A demanda foi à Justiça, com vitória para os parceiros Renildo e George, pois o juiz Raimundo César Ferreira da Costa lhe concedeu sentença favorável, defendendo tratamento igual ao dispensado às uniões heterossexuais e chamando a atenção para o respeito aos princípios constitucionais da igualdade, da dignidade da pessoa humana e da promoção do bem de todos sem preconceito ou discriminação, determinando a emissão da carteira.
O SESC Bahia recorreu, porém a 4ª turma recursal do Juizado Especial Cível de Causas Comuns, presidida pela juíza Vilma Costa Veiga, deu parecer favorável ao comerciário Renildo Barbosa, obrigando o Serviço Social do Comércio (Sesc) a fornecer carteira de dependente para seu companheiro, o estudante George de Jesus Vale, por unanimidade.
Apesar da decisão judicial, contratando escritório de Advocacia, mesmo tendo departamento Jurídico, o SESC Bahia entrou com recurso ainda no ano passado e perdeu a causa para o casal.
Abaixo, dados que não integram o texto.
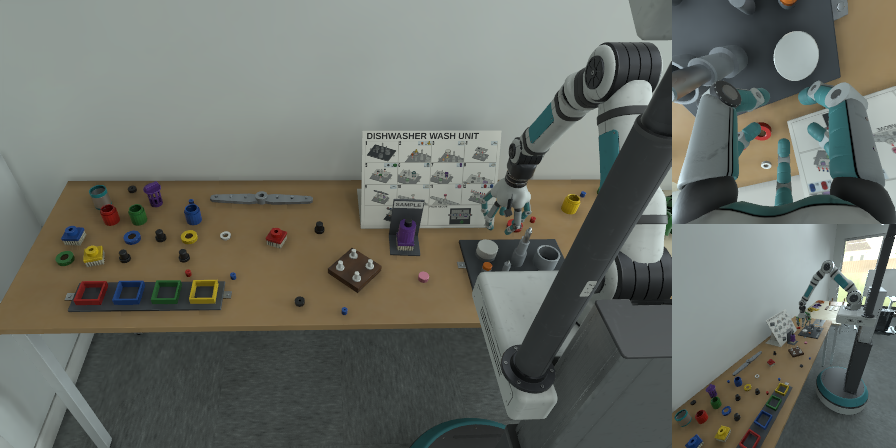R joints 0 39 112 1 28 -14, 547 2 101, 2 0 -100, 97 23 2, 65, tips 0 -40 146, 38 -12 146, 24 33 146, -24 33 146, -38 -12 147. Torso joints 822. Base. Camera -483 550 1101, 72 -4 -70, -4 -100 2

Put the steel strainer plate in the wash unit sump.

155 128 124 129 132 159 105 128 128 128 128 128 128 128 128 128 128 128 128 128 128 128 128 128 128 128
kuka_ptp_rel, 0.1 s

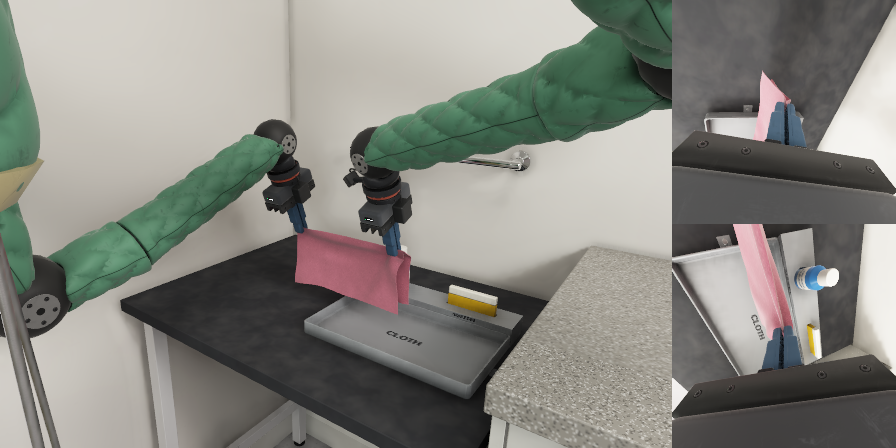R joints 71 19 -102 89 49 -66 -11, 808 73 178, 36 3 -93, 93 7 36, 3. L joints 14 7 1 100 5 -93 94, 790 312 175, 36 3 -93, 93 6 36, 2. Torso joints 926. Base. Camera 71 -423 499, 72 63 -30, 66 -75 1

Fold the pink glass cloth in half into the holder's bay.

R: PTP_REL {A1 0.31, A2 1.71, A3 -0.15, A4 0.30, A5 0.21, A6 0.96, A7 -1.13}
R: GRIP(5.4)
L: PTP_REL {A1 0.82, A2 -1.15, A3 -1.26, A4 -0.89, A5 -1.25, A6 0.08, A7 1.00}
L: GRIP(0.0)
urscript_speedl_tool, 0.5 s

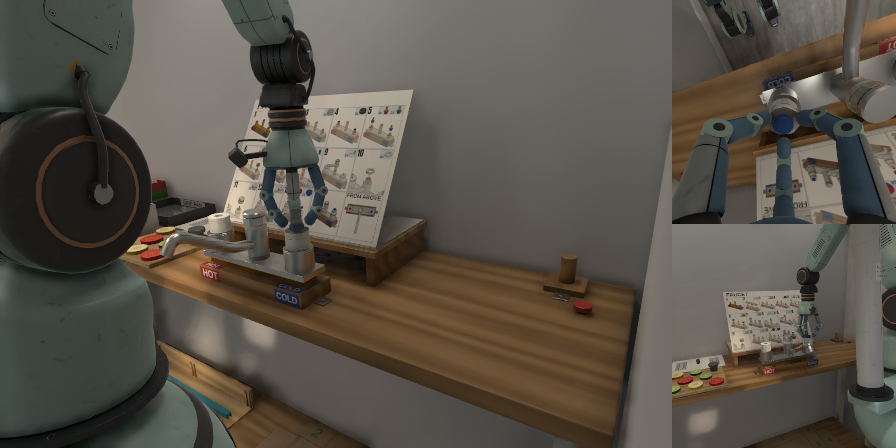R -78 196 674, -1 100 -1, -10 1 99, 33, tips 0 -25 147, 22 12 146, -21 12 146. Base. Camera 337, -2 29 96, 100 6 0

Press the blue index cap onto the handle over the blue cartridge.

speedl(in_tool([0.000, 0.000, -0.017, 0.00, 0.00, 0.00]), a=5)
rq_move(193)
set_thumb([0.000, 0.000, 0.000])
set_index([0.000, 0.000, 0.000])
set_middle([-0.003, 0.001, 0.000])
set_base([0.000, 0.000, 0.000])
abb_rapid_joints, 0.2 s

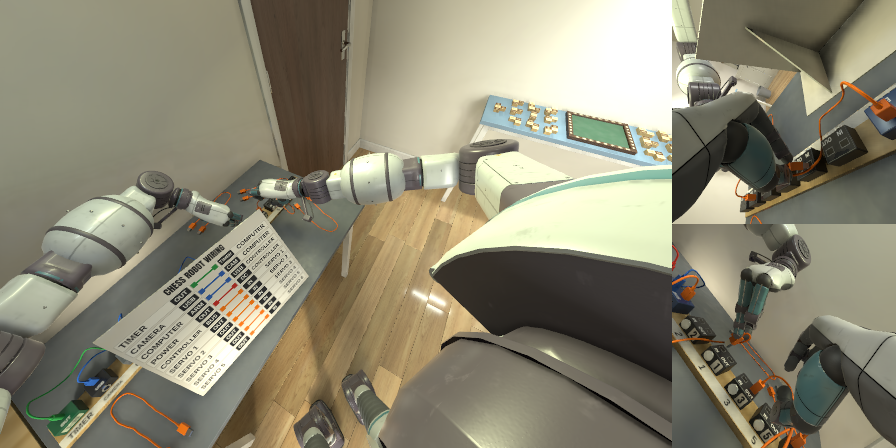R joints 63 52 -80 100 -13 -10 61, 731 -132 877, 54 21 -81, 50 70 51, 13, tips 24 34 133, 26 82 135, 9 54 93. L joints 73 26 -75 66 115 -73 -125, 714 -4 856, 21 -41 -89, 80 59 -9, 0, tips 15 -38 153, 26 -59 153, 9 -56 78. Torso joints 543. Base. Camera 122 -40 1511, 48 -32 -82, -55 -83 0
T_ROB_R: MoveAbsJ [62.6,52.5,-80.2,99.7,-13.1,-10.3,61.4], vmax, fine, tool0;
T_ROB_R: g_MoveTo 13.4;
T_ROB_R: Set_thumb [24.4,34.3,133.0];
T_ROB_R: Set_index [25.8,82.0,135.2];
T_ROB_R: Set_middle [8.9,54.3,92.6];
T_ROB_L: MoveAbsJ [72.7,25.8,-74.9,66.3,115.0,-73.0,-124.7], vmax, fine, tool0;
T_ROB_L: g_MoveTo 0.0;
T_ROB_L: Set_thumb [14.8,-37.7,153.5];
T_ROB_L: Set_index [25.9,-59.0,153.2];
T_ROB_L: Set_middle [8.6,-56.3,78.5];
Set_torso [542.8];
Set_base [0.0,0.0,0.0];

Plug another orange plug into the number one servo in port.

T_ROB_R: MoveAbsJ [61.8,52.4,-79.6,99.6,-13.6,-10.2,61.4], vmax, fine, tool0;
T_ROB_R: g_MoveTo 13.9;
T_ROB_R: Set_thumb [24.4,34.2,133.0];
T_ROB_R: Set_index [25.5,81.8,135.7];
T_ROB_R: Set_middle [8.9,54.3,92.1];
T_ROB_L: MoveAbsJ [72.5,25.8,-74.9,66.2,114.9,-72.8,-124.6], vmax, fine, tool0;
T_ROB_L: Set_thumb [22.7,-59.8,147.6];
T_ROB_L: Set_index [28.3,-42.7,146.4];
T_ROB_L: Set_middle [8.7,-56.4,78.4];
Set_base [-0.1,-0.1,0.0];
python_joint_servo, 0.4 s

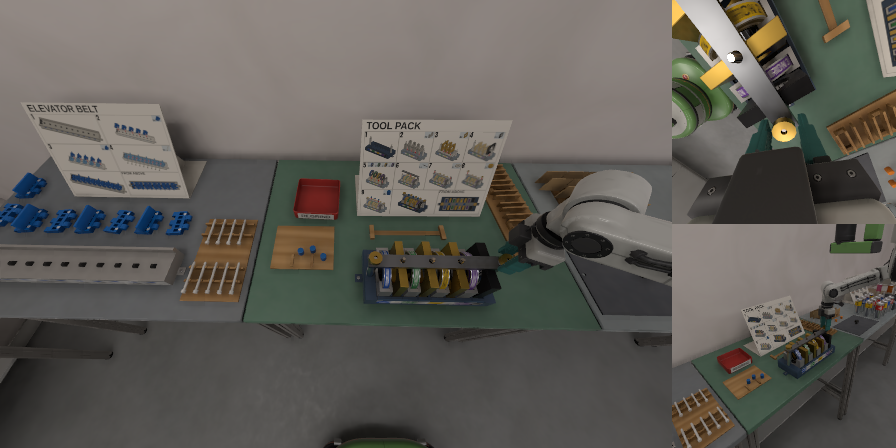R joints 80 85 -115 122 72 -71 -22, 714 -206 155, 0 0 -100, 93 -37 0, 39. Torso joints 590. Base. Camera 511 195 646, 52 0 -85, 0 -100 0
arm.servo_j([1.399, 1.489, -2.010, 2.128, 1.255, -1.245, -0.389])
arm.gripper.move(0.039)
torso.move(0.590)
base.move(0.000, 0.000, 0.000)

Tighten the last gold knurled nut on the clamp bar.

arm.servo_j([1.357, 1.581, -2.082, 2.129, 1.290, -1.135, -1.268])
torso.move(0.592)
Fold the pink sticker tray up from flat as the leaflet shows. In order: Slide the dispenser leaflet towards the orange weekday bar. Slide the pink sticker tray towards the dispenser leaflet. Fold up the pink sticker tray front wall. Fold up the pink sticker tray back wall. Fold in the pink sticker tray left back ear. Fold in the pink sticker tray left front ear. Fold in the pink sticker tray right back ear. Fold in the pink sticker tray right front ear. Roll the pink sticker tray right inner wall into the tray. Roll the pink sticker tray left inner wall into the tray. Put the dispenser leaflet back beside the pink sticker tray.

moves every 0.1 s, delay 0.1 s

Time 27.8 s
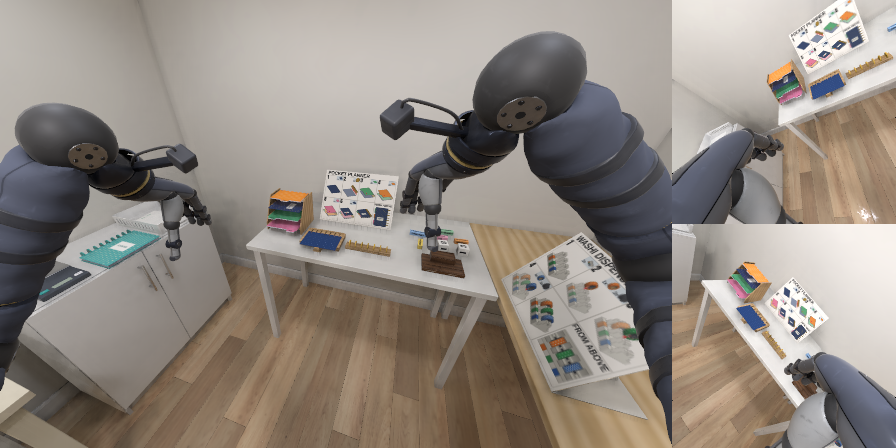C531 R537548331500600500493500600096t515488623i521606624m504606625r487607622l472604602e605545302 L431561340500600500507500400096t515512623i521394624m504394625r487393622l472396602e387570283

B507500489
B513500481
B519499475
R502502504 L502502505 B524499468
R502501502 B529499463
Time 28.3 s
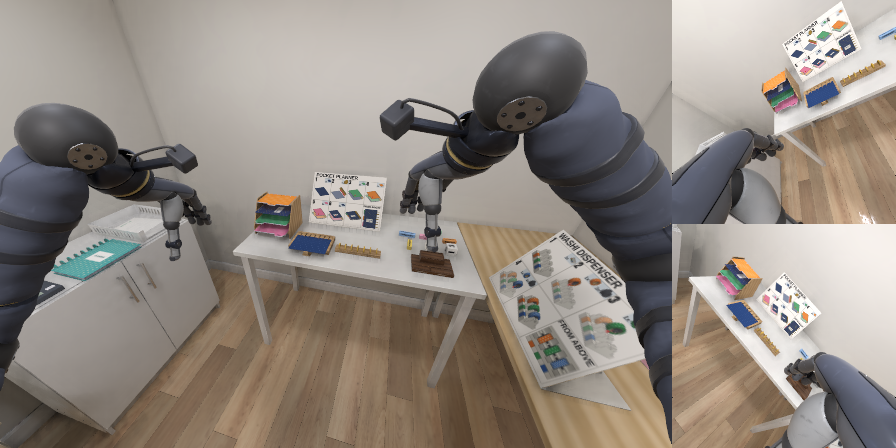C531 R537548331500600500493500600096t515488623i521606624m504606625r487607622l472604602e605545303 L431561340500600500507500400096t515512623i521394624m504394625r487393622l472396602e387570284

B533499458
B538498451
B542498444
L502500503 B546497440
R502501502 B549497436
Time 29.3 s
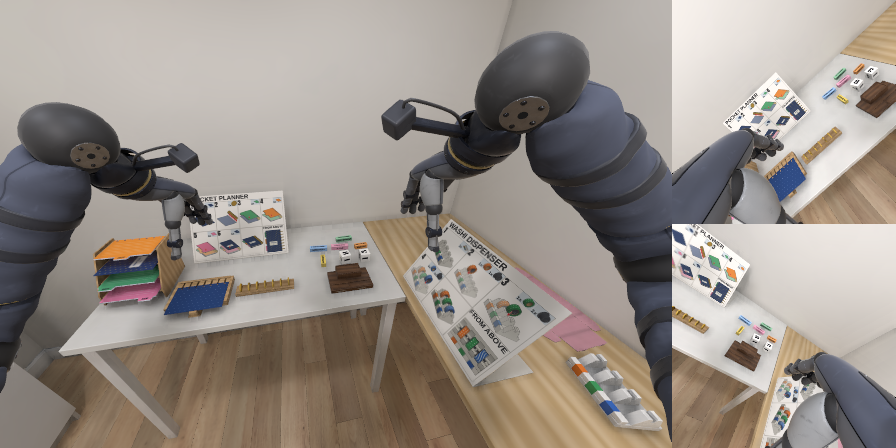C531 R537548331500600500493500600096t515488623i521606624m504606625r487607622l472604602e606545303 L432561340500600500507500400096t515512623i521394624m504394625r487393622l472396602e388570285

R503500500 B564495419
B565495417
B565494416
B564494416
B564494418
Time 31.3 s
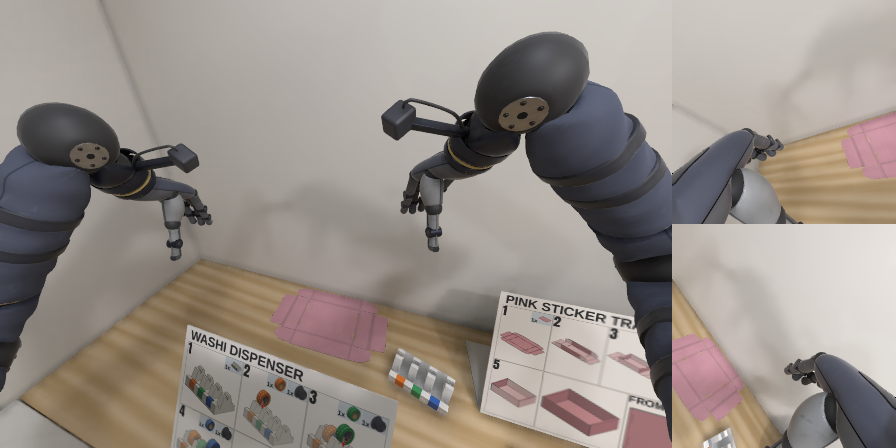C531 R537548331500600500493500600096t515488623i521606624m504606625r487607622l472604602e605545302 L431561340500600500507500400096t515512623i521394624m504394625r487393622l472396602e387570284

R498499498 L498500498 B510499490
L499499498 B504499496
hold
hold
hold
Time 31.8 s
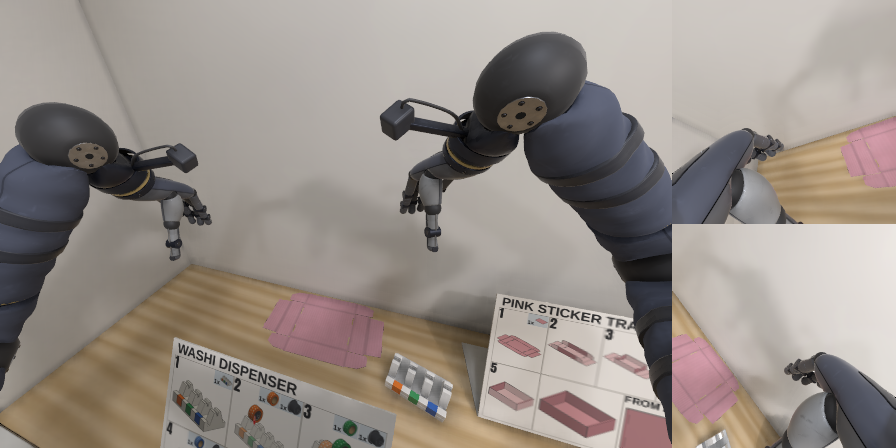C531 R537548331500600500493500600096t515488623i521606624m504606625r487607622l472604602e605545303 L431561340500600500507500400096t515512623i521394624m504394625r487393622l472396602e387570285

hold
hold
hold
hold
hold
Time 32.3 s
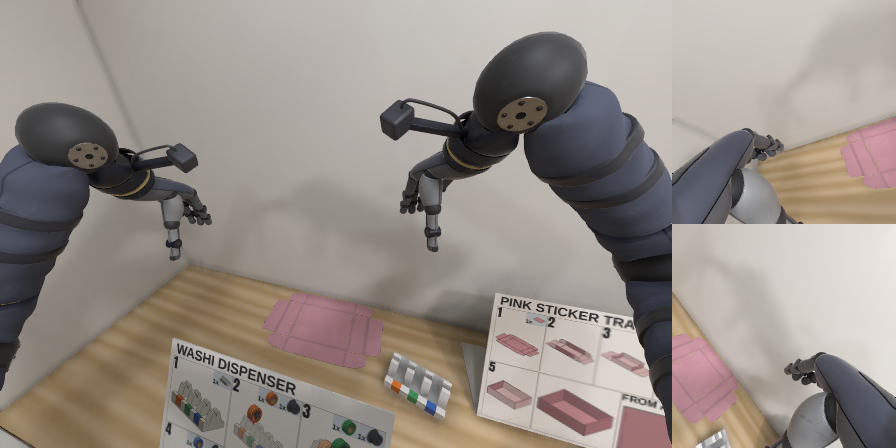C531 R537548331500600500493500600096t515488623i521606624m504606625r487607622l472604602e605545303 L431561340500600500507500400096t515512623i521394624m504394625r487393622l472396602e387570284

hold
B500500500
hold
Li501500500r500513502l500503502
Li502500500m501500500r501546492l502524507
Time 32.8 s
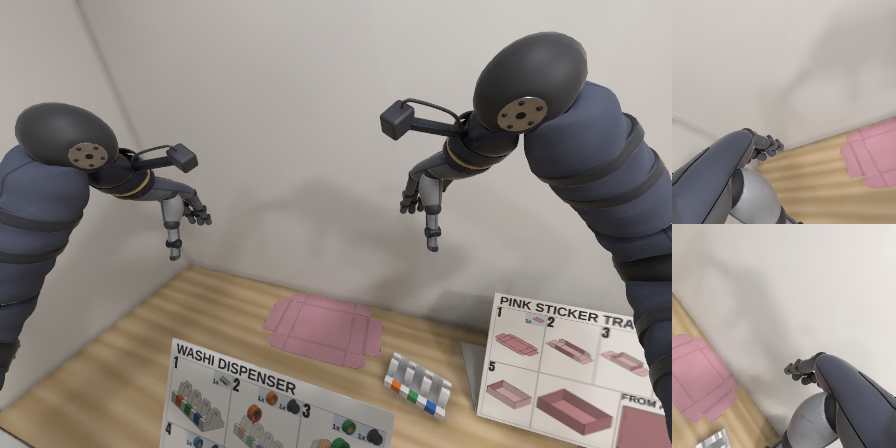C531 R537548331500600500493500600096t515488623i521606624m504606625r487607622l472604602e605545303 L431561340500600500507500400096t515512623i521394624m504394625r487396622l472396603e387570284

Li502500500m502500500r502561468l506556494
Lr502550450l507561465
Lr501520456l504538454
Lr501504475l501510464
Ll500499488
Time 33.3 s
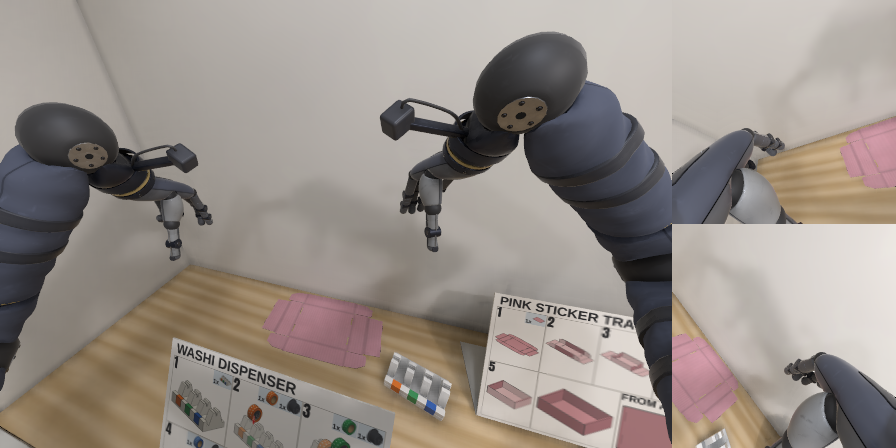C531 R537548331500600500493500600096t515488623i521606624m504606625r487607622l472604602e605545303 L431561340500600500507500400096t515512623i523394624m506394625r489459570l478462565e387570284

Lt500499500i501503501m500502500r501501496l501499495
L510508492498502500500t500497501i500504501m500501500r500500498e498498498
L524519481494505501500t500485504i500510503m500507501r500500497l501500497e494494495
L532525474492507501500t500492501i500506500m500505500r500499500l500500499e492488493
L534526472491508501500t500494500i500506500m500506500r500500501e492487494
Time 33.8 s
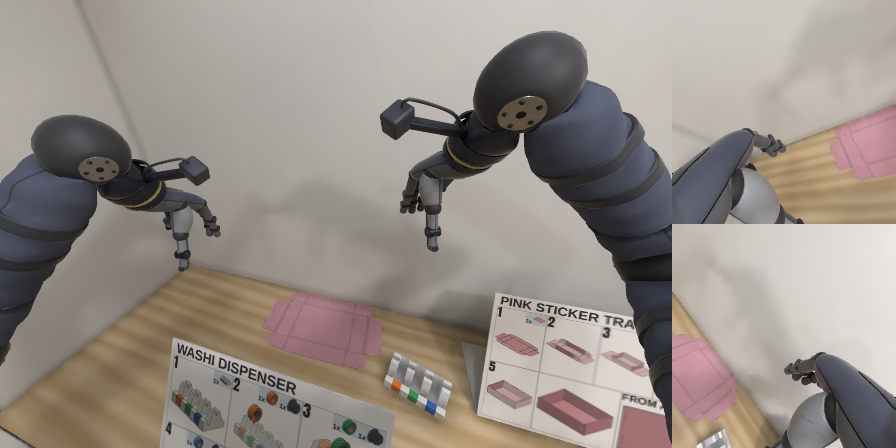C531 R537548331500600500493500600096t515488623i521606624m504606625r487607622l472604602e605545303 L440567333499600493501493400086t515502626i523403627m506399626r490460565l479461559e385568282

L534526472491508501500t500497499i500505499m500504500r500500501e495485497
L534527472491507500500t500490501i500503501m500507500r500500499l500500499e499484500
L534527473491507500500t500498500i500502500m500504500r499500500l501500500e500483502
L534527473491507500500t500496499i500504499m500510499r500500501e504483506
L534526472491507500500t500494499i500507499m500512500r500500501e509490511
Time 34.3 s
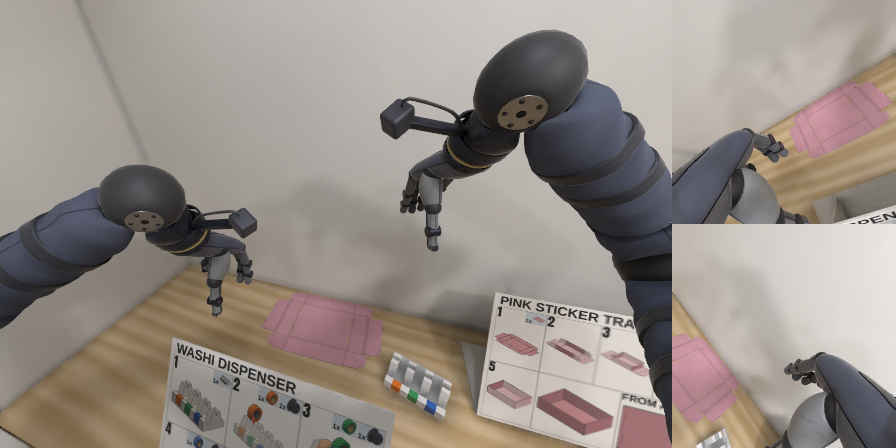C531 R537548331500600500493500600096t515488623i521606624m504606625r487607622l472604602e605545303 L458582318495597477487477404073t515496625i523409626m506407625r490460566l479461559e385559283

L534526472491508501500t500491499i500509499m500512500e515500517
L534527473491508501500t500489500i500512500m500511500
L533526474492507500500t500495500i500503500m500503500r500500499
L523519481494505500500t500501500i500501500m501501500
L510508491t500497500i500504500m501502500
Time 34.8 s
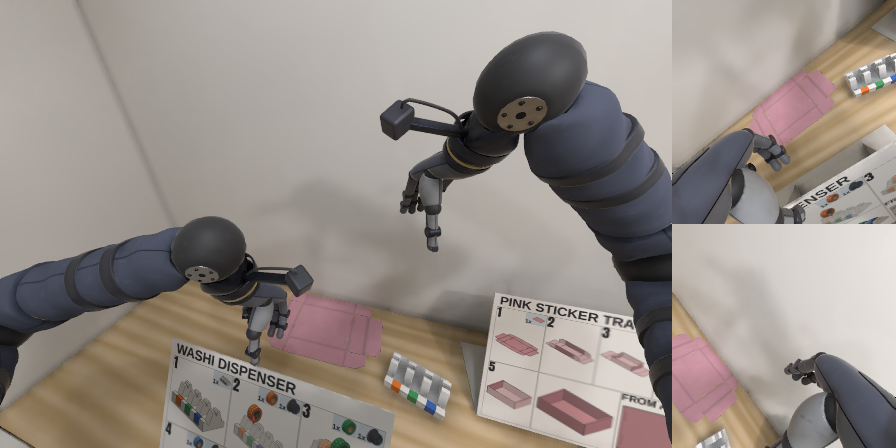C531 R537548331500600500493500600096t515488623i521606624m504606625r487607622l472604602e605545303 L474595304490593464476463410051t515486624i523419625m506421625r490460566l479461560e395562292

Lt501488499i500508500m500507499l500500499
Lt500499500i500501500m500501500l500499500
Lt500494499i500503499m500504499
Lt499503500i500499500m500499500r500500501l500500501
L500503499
Mesmo assim, impetrou agravo de instrumento, que foi negado pelo STF, aguardando agora a publicação no Diário Oficial, para que a sentença transite em julgado e, finalmente, seja emitida a carteira de dependente do Companheiro.
No dia 20 de junho de 2007, o casal recebeu correspondência do SESC Bahia, solicitando o comparecimento para emissão da carteira, por ordem judicial, o que ocorreu em 25 de junho, quando a carteira foi emitida e o casal já pode freqüentar juntos as dependências da instituição que ajudam a manter, assim como outros Gays, Lésbicas, Bissexuais e Transgêneros, ao contribuírem com PIS, CONFINS e contribuições compulsórias.
Esta vitória é significativa, pois abre precedente para que os pleitos similares de GLBT´s sejam respeitados e as instituições revejam as posturas discriminatórias e homofóbicas à esta Comunidade.
Especialmente neste mês, em que é comemorado o Orgulho GLBT, em 28/06, esta conquista vem a ser especial e pioneira, devolvendo ao nosso Estado, pelas mãos do Judiciário a imagem de hospitaleiro e acolhedor, mesmo sendo um dos principais nas agressões a Gays, Lésbicas, Bissexuais e Trans.
ENTENDA O CASO
No final de 2004, Renildo foi convidado a sair da fila para inscrever o companheiro como beneficiário do Sesc. Os funcionários alegaram não aceitar união homossexual.
Houve mobilização de Órgãos Públicos, ONG´s, sociedade, Políticos, fazendo com que a Confederação Nacional do Comércio e o Jurídico da Entidade revisse o parecer anterior, sugerido pela emissão da carteira, o que não foi aceito pelo SESC Bahia. O caso foi para o jurídico do Sesc, que também deu resposta negativa. O processo foi iniciado em maio.
Em 2 de dezembro de 2005, o juiz Raimundo César Ferreira da Costa, do 3º Juizado Especial Cível de Causas Comuns de Salvador, concedeu sentença favorável ao comerciário Renildo Barbosa, obrigando o Sesc a fornecer carteira de dependente para seu companheiro. - O casamento gay não foi legalmente reconhecido no Brasil, mas casais homossexuais têm conseguido na Justiça direitos semelhantes aos dos heterossexuais, quando comprovada a união estável.
Em outubro 2006, a Turma Recursal negou o recurso do SESC Bahia e em maio 2007, o STF devolveu o Agravo de Instrumento, negando seguimento ou reforma da decisão.